反击系数在低比转速叶轮几何参数优化中的应用

Application of reaction factor in optimizing geometries of low specific speed impellers

低比转速叶轮为产生较高的给定扬程,叶轮直径都相对较大。叶轮圆盘摩擦损失大约正比于叶轮直径的5次方,圆盘摩擦损失成为低比转速泵内损失的主要形式,也是这类泵效率甚低的基本原因。为改善这类泵的效率指标,曾提出了一以降低叶轮直径和圆盘摩擦损失为主要目标的优化模型。针对对这一数学模型的质疑,从叶轮的反击系数这一概念入手,论证了不可能通过叶轮几何尺寸优化同时把叶轮圆盘摩擦损失和叶轮出口冲击损失降低到最小值,由于在低比转速泵中前者占优势,因而降低这类泵的圆盘摩擦损失是提高这类泵效率的主要途径,从而在理论上论证了所讨论优化模型的正确性。

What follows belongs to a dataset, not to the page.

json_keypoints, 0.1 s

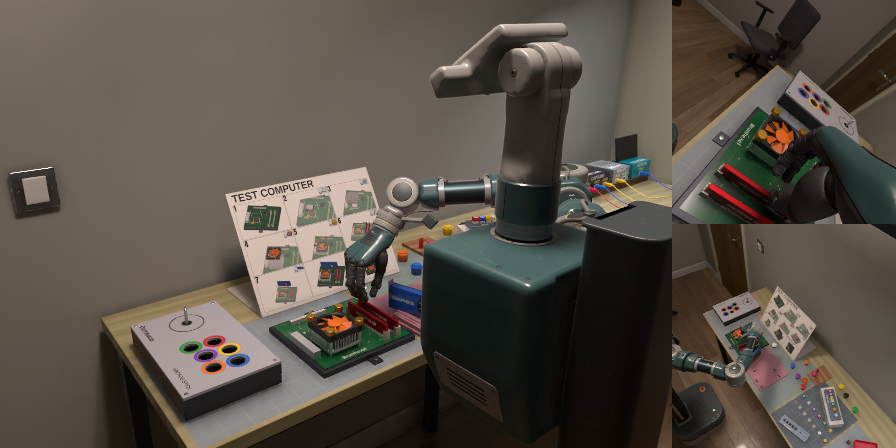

Impeller outlet diameters are relative large in low specifie speed impellers due to the required high heads to be generated.As disc frictional losses of impellers are proportional to the fifth power of impeller diameter, disc frictional losses is mainly responsible for the low efficiency of this kind of pump.In order to improve pump efficiency, authors established a math model aiming at reducing impeller diameter and disc friction of low specific speed impellers.This paper based on the concept of reaction factor, proved that it is impossible to minimize the disc friction losses and shock losses at impeller exit.As the former is dominant, minimizing the frictional losses is the main approach to raise the overall efficiency of low specific speed impellers and justify the correctness and reasonableness of the math model set up previously.